И вот недавно он умер. И до самого конца он нес в своей груди как самое святое, как самое драгоценное, тайну Унибрагильи.
Последнее, что он шептал, когда искал мою руку на одной из последних встреч перед своей смертью:
— Дарюша, Унибрагилья. Наша Унибрагилья.
Он ушел с этим, ушел в глубокую ночь.
Но на самом деле Унибрагилья и ее концентры, реальность, выпестованная в те дни, и является традицией традиций, ради которой ведется страшная борьба между двумя антитезами: чистым монотеизмом с одной стороны и абсолютным монизмом с другой.

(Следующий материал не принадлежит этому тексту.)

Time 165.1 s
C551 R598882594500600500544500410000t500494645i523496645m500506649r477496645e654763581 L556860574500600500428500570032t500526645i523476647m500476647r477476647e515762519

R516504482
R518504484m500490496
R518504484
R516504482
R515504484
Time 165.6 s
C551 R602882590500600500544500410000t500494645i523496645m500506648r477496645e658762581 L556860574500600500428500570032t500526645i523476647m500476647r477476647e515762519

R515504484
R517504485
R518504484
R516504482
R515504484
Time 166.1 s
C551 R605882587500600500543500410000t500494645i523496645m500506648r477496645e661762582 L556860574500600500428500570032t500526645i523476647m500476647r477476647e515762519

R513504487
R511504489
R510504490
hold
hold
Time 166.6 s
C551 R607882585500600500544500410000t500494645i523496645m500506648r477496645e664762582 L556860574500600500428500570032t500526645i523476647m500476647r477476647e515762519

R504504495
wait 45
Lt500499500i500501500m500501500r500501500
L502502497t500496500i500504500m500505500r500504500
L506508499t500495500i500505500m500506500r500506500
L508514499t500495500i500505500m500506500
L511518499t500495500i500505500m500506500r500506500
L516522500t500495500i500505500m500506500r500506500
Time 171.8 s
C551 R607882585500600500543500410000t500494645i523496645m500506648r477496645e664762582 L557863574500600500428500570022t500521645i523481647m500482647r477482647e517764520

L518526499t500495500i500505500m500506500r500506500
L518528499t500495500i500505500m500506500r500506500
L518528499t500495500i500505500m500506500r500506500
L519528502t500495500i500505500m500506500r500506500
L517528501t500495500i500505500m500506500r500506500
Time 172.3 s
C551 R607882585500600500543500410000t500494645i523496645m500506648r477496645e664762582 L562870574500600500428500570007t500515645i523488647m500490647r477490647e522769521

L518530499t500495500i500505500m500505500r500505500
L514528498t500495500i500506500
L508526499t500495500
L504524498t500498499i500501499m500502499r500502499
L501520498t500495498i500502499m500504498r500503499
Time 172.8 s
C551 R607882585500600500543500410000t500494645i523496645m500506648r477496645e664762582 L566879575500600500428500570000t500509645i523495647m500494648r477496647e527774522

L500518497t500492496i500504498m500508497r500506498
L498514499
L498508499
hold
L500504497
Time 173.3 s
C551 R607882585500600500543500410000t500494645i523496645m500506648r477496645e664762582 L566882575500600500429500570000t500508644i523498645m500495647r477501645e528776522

Вот именно эта страшная борьба ведется с подразумеванием тайной Унибрагильи, абсурдным образом прорезавшей себя в несуществующем слове.
Спустя много времени я искал во всех словарях, энциклопедиях, рукописях, летописях слово «Унибрагилья», и там нет даже намека.
Слово из ниоткуда обозначает то, что не содержится во всём.
Всё, как пустая чаша, которая не может в себе содержать нечто, потому что оно не может содержаться ни в чем — Унибрагилья и ее концентры.
Мамлеев был великим уникальным человеком. Он пришел с мороза, шепча это слово, и ушел в никуда тоже с этим словом в сердце. И, наверное, это была его важнейшая миссия в подлинной истории.
Не в той истории, где мы пишем и читаем книжки, а в подлинной истории.
Интересно, что эта тема не коснулась Жени, не коснулась диалогов с ним. Не напрасно я развел тогда Мамлеева и Женю в отношении себя, потому что Женя относился нетерпимо ко всяким импульсам, приходящим на том уровне, который он считал недостойным соприкасаться с его подразумеваниями.